O tym,że warunki na drogach są wyjątkowo ciężkie nie trzeba nikogo przekonywać. Padający śnieg i mróz powodują, że drogi są bardzo śliskie, miejscami jeździmy po cienkiej warstwie lodu. Warto wiec zdjąć nogę z gazu, bo to może uratować nam zdrowie, a nawet życie. Przekonała się o tym 25-letnia mieszkanka Szczebrzeszyna.

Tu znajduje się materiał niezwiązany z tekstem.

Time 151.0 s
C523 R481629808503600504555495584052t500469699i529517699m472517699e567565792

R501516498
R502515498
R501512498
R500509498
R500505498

Kobieta podróżowała na trasie Wólka Biska - Stary Bidaczów. Jechała samochodem osobowym marki Lancia. 25-latka nie zapanowała nad autem i dachowała. Do zdarzenia doszło we wtorkowe popołudnie, 8 stycznia, tuż przed godz. 14. Na miejsce wezwano zarówno policję, straż, jak i pogotowie.

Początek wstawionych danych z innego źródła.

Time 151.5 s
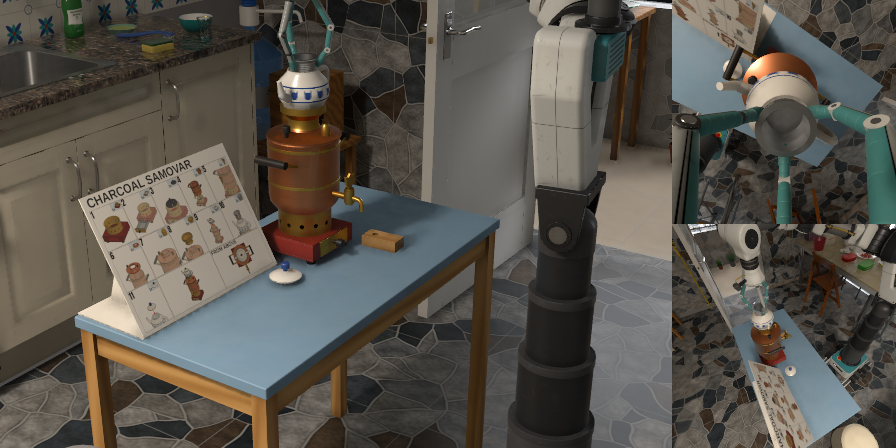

Jak informuje w rozmowie z portalem bilgorajska.pl Agnieszka Pintal z Komendy Powiatowej Policji w Biłgoraju kobieta jechała sama. Na szczęście skończyło się na strachu, kierująca nie odniosła żadnych obrażeń, od policjantów otrzymała pouczenie.
AKTUALIZACJA:
Wczoraj o godzinie 13:45 na trasie 2936L pomiędzy miejscowościami Wólka Biska i Bidaczów doszło do zdarzenia drogowego. W wyniku niedostosowania prędkości do warunków jazdy, samochód marki Lancia wpadł w poślizg, zjechał na przeciwległy pas ruchu, a następnie dachował wprost do przydrożnego rowu. Na szczęście w zdarzeniu nikt nie odniósł obrażeń i zostało zakwalifikowane jako kolizja drogowa. Kierująca samochodem w chwili zdarzenia jechała sama, była trzeźwa. Za spowodowanie kolizji została pouczona.